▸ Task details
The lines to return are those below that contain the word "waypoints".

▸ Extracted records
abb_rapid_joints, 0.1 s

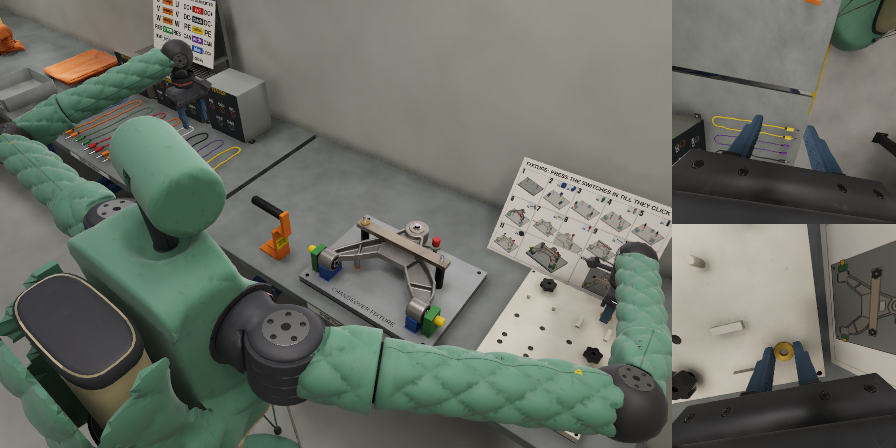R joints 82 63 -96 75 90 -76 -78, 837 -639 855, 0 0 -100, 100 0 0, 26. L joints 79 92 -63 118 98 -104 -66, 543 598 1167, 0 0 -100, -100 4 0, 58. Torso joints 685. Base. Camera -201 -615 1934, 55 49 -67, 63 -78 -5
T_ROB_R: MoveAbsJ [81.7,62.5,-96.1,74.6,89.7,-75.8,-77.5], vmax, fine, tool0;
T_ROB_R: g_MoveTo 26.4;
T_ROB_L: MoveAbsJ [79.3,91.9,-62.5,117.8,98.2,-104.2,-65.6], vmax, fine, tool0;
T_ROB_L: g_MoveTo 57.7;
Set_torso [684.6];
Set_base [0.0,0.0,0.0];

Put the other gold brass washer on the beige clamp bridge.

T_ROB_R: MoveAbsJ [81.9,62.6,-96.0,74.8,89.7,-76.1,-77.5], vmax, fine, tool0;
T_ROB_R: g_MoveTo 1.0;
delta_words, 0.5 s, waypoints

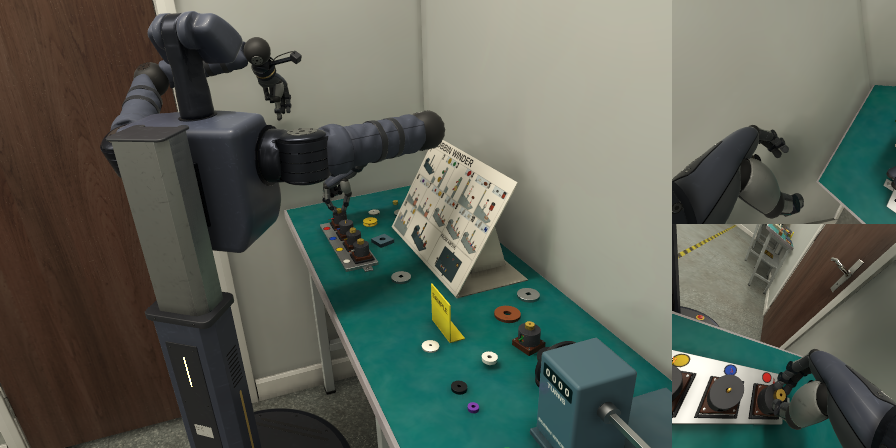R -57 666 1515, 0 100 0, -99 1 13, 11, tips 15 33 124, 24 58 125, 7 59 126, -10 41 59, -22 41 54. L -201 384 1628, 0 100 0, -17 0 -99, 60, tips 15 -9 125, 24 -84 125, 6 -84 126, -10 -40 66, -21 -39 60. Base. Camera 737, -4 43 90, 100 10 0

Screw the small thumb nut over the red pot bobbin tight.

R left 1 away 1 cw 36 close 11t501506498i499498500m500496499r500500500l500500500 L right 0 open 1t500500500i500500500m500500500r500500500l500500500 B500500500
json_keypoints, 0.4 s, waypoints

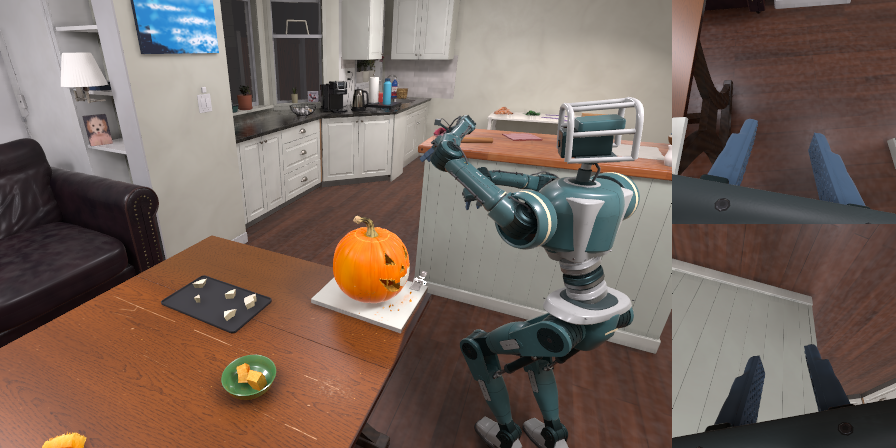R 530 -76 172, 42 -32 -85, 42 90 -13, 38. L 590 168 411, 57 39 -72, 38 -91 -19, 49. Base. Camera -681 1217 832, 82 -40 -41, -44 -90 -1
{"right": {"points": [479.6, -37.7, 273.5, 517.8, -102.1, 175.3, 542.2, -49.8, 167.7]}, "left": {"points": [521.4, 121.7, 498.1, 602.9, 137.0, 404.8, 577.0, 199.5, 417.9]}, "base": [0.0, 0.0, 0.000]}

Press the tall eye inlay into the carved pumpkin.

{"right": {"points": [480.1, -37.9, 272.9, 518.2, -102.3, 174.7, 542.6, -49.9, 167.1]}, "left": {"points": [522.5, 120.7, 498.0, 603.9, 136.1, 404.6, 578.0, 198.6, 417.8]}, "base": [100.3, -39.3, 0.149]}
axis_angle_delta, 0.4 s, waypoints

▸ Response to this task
delta_words, 0.5 s, waypoints
json_keypoints, 0.4 s, waypoints
axis_angle_delta, 0.4 s, waypoints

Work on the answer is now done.